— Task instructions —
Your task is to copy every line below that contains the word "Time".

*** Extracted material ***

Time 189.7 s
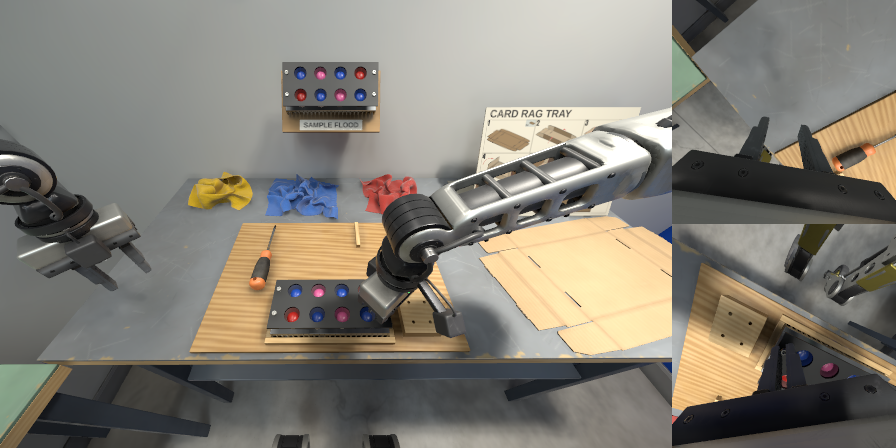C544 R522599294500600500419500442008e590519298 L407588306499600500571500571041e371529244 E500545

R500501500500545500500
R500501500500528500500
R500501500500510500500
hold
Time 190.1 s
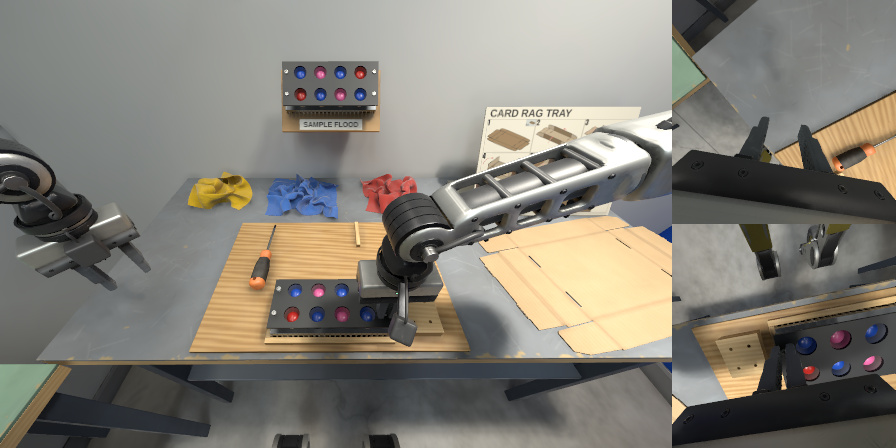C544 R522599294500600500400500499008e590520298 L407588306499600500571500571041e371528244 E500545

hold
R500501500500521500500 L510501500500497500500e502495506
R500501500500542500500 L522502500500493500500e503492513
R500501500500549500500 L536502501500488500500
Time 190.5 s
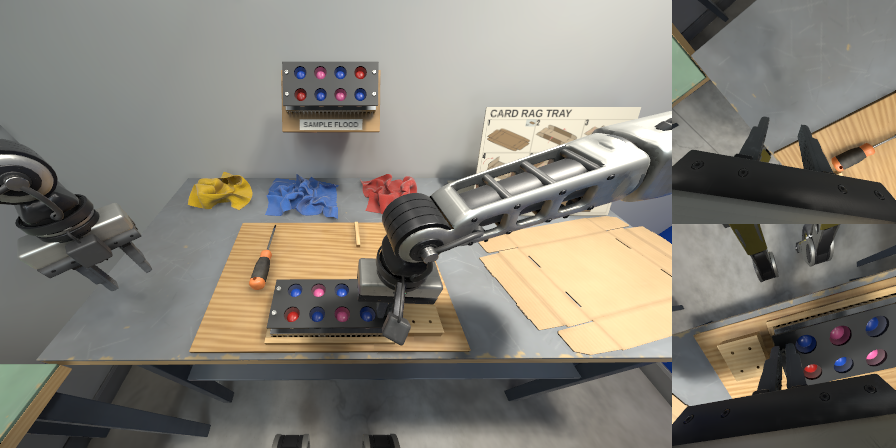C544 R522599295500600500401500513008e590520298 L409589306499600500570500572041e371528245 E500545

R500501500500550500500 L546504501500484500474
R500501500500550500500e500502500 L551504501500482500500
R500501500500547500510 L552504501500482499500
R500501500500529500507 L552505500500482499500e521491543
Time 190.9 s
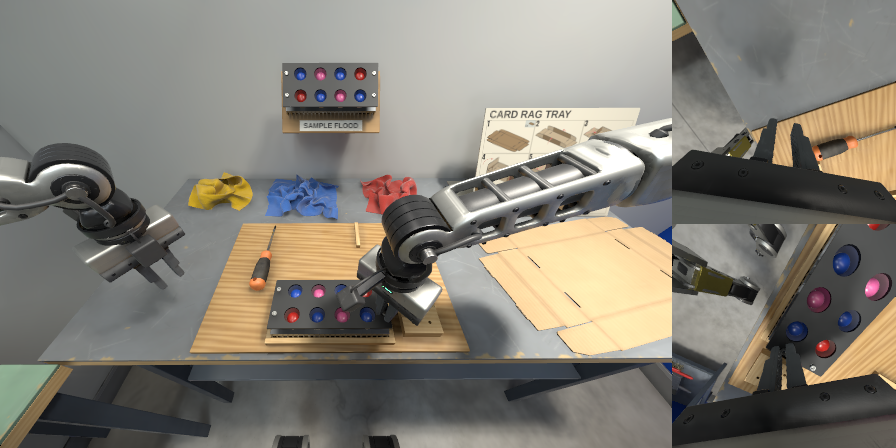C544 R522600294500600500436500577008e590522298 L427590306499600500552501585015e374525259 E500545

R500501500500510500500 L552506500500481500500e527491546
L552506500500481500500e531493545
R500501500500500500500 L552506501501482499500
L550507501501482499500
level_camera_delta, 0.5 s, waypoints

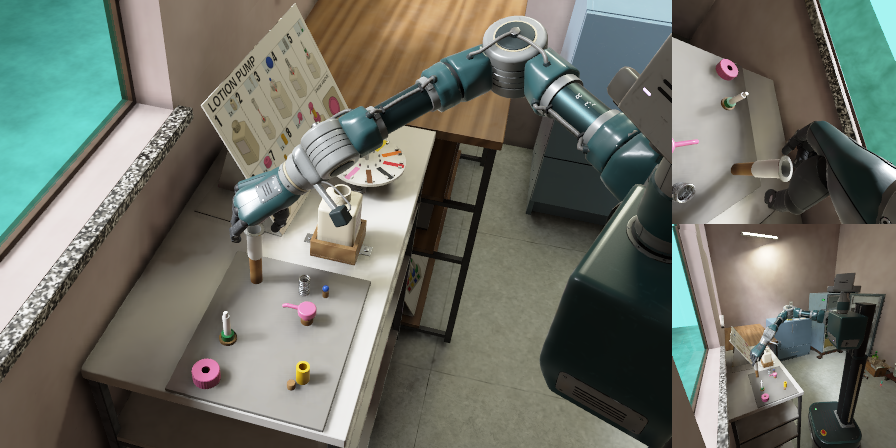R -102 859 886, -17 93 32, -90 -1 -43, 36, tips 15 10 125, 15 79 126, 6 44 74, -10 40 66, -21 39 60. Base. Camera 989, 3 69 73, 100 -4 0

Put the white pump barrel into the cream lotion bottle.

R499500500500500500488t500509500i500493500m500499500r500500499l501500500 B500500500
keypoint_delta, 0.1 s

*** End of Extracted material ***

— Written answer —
Time 189.7 s
Time 190.1 s
Time 190.5 s
Time 190.9 s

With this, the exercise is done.